According to news reports, two Harvard students were able to tie Meta Ray-Bans to PimEyes, a facial recognition software that is publicly available. The software they created would allow you to take a photo with your Meta Ray-Bans, send the image to PimEyes, identify the name of the person through facial recognition via computer vision search on the internet, then tap into a personal information data broker such as FastPeopleSearch.

If you are a real estate agent, think about how this could become a significant safety breakthrough: you could instantly identify anyone walking into your Open House. Plus, their image and contact details would automatically be stored on the cloud.

But at the other end of the dial is the nefarious use case: a bad actor spots an attractive person, snaps a shot, retrieves their name and address, and later shows up at their doorstep – scary stuff.

Wearing AI is creating a whole new area of potential risk. Guardrails are not just needed for Generative AI but for computer vision as well.

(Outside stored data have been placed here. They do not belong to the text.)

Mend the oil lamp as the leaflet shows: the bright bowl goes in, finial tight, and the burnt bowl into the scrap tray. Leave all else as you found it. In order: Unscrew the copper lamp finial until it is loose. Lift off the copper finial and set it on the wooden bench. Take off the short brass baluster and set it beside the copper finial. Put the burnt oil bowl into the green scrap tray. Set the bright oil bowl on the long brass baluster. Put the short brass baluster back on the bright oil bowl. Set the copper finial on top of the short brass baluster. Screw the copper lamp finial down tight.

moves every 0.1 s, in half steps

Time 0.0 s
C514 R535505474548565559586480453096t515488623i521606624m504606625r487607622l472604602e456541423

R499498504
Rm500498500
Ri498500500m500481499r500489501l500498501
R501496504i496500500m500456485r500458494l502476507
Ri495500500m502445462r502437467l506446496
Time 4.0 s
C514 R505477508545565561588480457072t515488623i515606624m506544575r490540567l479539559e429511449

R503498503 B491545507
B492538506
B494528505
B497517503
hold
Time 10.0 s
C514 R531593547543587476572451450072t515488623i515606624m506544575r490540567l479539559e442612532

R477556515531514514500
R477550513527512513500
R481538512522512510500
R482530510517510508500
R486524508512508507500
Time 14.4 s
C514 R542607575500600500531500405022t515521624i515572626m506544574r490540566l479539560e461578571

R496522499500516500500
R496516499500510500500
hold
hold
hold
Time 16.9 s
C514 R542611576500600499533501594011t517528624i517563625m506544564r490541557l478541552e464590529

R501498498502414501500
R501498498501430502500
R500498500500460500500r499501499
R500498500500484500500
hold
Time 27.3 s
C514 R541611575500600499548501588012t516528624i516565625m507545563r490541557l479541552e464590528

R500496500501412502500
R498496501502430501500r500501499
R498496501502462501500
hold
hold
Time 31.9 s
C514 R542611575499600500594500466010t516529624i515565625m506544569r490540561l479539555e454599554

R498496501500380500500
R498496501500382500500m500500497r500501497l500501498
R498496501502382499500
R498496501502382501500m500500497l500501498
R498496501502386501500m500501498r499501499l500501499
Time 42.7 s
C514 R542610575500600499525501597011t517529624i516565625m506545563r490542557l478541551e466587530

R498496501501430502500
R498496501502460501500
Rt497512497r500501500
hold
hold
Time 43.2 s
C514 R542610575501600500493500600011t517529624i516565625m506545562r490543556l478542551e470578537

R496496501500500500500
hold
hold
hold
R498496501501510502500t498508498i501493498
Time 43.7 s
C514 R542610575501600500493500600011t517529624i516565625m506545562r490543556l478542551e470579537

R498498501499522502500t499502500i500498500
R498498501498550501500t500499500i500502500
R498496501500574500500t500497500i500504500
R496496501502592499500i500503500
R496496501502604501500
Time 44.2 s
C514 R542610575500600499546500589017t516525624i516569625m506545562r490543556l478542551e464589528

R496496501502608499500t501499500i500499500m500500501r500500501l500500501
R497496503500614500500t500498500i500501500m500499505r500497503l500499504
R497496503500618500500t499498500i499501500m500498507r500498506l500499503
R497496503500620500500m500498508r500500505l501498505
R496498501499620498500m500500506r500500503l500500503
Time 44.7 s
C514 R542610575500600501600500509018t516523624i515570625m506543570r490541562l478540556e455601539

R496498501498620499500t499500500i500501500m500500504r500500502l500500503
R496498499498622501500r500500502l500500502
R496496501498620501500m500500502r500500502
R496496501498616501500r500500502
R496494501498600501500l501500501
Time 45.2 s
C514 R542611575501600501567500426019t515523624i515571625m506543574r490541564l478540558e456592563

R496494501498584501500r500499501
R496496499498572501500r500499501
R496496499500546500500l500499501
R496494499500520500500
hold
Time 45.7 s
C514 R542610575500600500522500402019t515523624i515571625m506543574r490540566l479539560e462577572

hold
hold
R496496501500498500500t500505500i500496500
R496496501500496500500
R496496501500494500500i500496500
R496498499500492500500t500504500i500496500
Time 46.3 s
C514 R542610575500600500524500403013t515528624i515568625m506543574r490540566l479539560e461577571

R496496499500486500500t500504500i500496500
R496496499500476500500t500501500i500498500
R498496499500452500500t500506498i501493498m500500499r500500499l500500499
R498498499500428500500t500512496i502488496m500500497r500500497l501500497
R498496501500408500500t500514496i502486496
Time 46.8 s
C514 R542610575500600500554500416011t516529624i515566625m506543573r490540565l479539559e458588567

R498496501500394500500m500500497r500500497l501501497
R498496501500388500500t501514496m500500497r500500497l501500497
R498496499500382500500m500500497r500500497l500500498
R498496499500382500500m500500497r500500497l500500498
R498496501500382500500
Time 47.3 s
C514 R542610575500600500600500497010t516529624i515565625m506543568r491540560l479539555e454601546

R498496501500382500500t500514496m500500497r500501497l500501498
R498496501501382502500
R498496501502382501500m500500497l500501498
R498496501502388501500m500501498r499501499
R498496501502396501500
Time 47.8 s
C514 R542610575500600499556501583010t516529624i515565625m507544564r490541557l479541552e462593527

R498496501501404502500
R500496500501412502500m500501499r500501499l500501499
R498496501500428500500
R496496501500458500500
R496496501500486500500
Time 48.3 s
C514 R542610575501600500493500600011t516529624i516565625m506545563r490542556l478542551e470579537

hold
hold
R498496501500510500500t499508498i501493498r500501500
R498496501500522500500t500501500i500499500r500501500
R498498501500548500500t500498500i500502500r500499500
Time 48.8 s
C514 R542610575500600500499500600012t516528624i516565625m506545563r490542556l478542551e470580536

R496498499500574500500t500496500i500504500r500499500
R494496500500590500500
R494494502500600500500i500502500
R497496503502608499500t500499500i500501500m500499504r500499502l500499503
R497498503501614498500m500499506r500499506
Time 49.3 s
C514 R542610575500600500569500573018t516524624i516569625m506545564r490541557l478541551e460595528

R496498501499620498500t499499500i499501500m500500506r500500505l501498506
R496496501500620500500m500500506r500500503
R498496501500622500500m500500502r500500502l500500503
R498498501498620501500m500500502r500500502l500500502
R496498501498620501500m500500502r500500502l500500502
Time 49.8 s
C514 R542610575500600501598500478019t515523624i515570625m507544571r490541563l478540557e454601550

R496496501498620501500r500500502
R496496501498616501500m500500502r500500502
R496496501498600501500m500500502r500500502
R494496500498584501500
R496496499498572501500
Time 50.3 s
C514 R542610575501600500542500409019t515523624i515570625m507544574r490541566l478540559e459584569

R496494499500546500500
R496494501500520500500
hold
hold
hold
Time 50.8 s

We must heed Uncle Ben’s advice to Peter Parker-Spiderman that with great power does come great responsibility.

One bright side: people are learning you can opt out of PrimEyes here, and FastPeopleSearch offers the ability to opt out here. (-Kevin)

Apple Intelligence micro stepsApple Intelligence Micro steps

Last week, we wrote about how Apple is beginning to integrate Micromodels or Small Language Models, combined with cloud-based models, directly into their iPhones, iPads, and Macs.

Apple announced that it will begin releasing the first phase of Apple Intelligence, the AI it uses to power some very cool new features that will be available on the newest iPhones.

Beware: These are different from the uber-cool AI features Apple talked about a few months ago at its developer conference, where it unveiled Apple Intelligence. Its more advanced features – such as the integration of ChatGPT – are not part of this initial release. Most of the best ones are not expected until sometime next year.

The upside for real estate agents, most of whom use iPhones, is that a few new features coming in October are handy – and do not come (so far) with a monthly fee.

Perhaps the most useful one for agents is the new ability to transcribe audio recordings. We pay $20 monthly for Otter.ai to transcribe up to 1200 minutes. Apple apparently is not capping its use. Hit a button, record your conversation, and your transcript is ready afterward.

However, some early testers say its new AI summary capabilities are flawed compared to what ChatGPT, Claude, or even Otter.ai provides. But with most AI of this kind, it should improve vastly over the coming months.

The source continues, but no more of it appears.